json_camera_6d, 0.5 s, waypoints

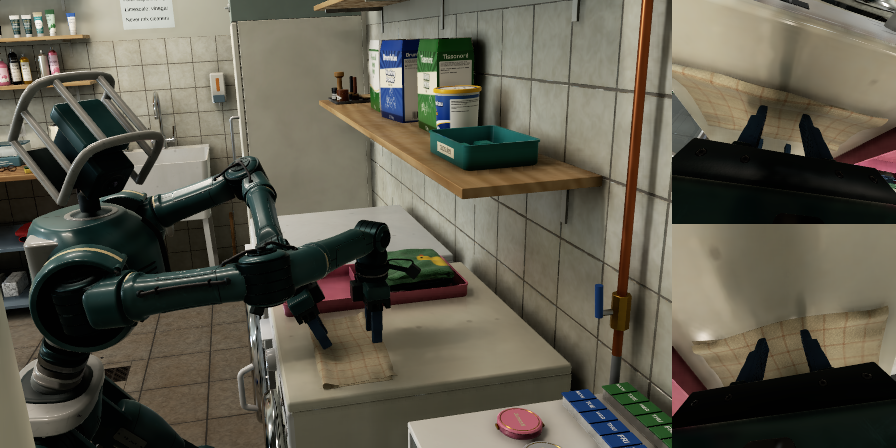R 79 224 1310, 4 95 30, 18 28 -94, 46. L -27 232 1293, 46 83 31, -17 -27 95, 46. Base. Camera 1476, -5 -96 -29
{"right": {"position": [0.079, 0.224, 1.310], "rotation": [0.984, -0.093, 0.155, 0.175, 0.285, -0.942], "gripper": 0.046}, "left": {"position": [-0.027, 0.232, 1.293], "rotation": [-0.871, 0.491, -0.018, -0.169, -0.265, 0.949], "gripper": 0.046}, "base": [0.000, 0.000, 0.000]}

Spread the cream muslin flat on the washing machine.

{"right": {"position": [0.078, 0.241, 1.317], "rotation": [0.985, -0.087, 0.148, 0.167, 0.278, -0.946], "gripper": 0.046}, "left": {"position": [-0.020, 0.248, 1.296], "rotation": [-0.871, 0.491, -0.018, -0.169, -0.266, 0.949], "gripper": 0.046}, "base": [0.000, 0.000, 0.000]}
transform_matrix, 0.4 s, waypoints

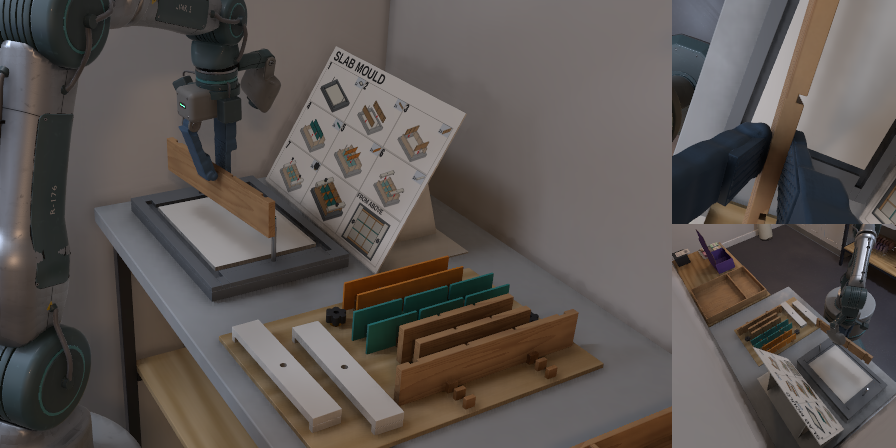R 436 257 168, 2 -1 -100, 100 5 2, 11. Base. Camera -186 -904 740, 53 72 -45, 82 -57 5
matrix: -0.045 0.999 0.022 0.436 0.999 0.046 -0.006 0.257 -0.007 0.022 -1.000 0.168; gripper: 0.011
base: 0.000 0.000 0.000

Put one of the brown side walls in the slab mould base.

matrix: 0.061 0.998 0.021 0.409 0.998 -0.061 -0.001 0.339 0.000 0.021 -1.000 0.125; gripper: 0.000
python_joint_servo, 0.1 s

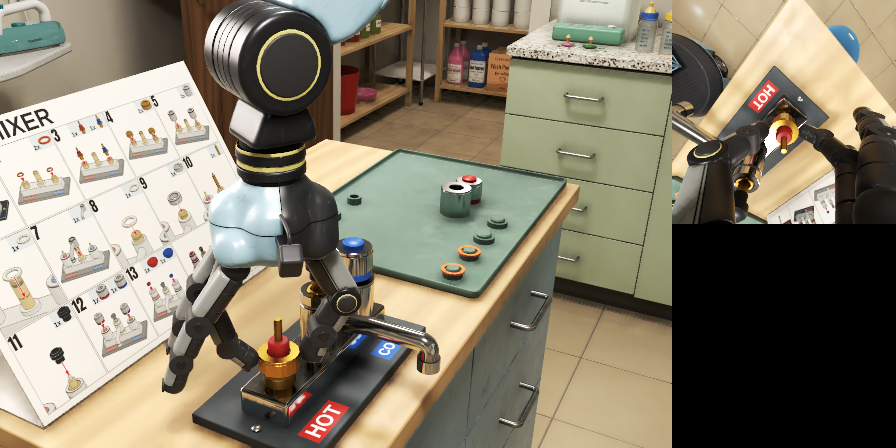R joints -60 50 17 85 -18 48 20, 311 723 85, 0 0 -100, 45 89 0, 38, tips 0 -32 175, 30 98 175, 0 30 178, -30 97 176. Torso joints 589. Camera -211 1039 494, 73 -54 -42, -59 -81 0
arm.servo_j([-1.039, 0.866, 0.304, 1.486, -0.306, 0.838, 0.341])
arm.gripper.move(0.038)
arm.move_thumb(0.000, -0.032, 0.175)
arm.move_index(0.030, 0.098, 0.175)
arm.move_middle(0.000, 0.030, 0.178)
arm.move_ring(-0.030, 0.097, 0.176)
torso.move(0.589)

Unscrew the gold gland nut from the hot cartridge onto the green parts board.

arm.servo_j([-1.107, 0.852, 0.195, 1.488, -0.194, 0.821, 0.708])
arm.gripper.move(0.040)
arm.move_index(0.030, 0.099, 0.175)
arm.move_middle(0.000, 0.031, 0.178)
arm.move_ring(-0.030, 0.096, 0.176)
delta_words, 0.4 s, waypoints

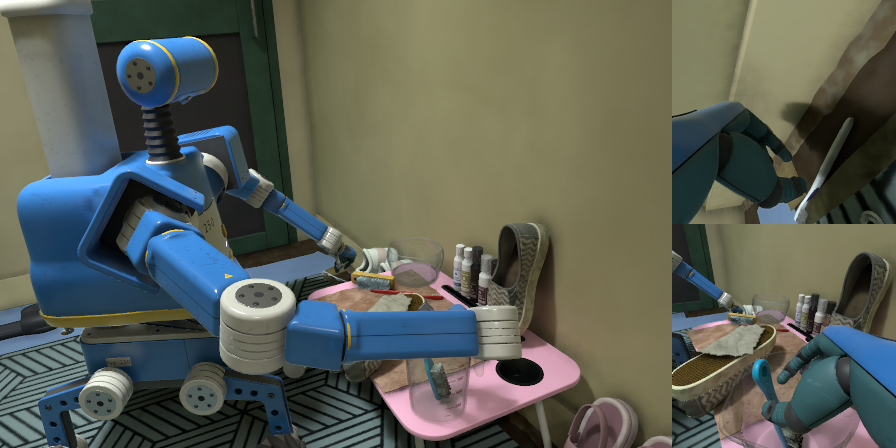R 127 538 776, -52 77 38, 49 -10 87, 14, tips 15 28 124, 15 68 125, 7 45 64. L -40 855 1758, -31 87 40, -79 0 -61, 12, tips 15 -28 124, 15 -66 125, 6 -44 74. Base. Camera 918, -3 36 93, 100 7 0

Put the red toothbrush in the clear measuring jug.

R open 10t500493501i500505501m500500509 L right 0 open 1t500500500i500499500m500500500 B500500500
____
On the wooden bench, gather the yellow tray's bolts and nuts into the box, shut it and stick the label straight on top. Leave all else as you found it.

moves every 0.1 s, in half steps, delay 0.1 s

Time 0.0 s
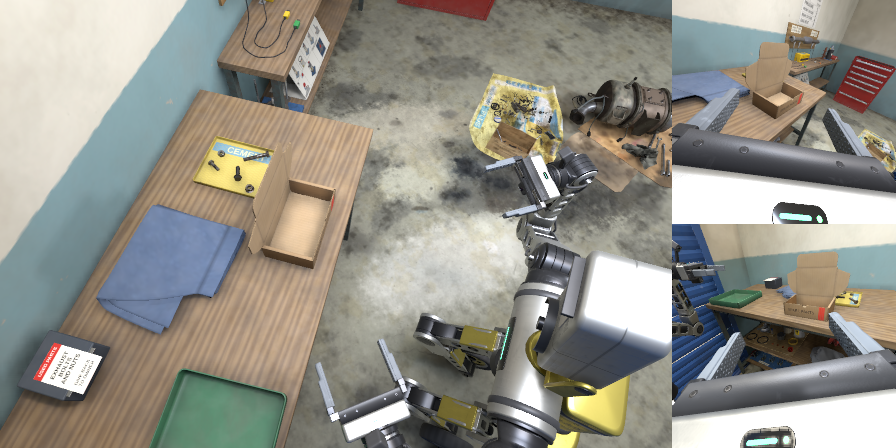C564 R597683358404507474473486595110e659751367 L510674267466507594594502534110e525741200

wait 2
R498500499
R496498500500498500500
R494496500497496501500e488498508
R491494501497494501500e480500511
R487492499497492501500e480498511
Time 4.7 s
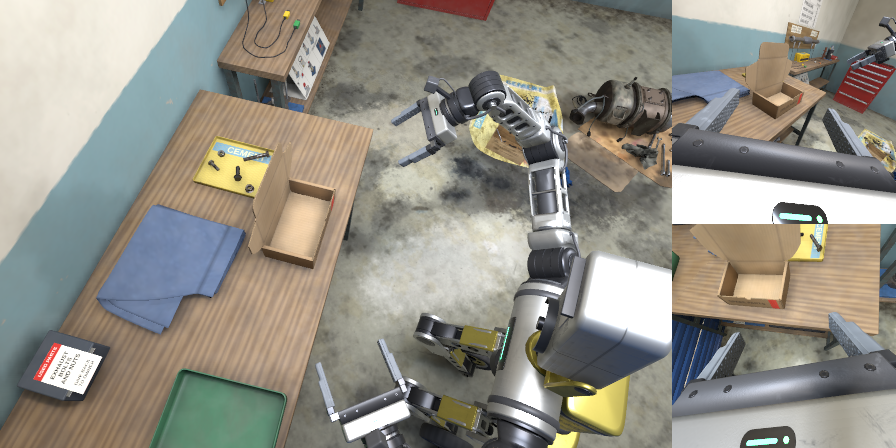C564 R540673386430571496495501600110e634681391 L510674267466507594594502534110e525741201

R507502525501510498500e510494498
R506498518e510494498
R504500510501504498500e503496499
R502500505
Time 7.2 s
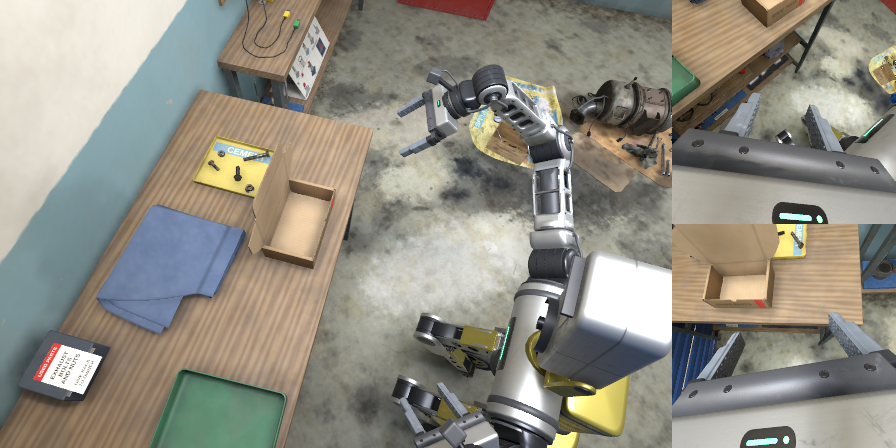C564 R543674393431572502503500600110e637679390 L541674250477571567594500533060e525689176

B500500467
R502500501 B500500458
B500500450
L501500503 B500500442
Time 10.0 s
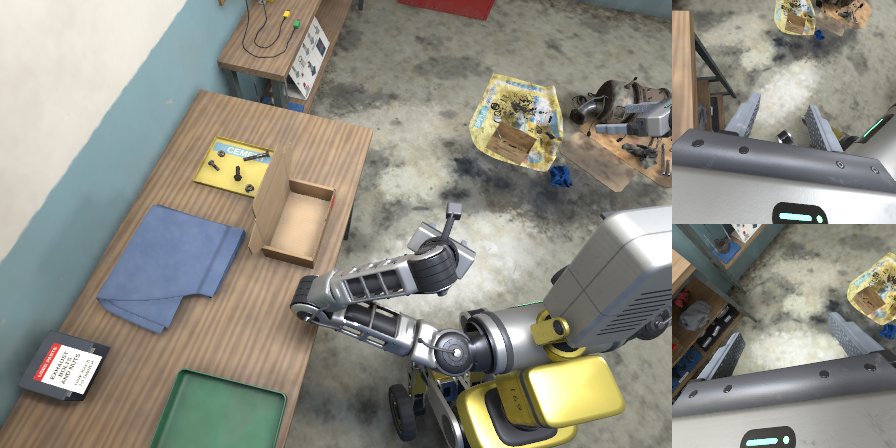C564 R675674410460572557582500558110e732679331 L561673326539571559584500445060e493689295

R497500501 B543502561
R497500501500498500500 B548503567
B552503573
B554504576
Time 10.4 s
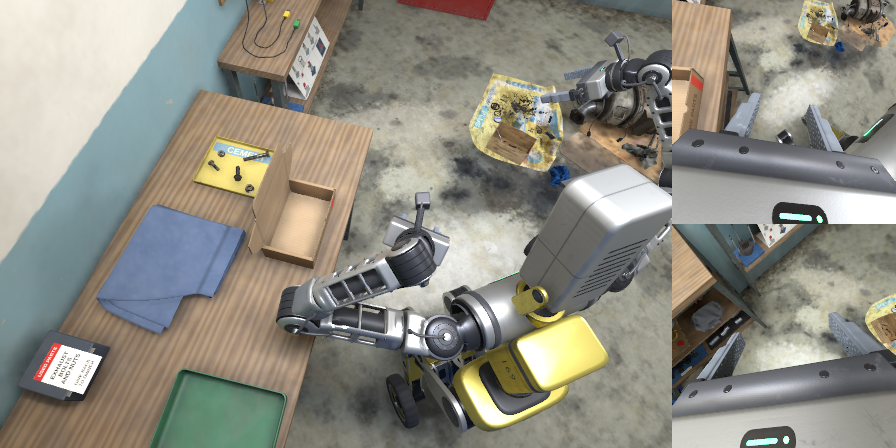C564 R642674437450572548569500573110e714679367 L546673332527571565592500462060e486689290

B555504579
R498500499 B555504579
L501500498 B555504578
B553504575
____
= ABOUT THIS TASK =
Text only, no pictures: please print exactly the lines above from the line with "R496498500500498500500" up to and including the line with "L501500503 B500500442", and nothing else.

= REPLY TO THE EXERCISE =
R496498500500498500500
R494496500497496501500e488498508
R491494501497494501500e480500511
R487492499497492501500e480498511
Time 4.7 s
C564 R540673386430571496495501600110e634681391 L510674267466507594594502534110e525741201

R507502525501510498500e510494498
R506498518e510494498
R504500510501504498500e503496499
R502500505
Time 7.2 s
C564 R543674393431572502503500600110e637679390 L541674250477571567594500533060e525689176

B500500467
R502500501 B500500458
B500500450
L501500503 B500500442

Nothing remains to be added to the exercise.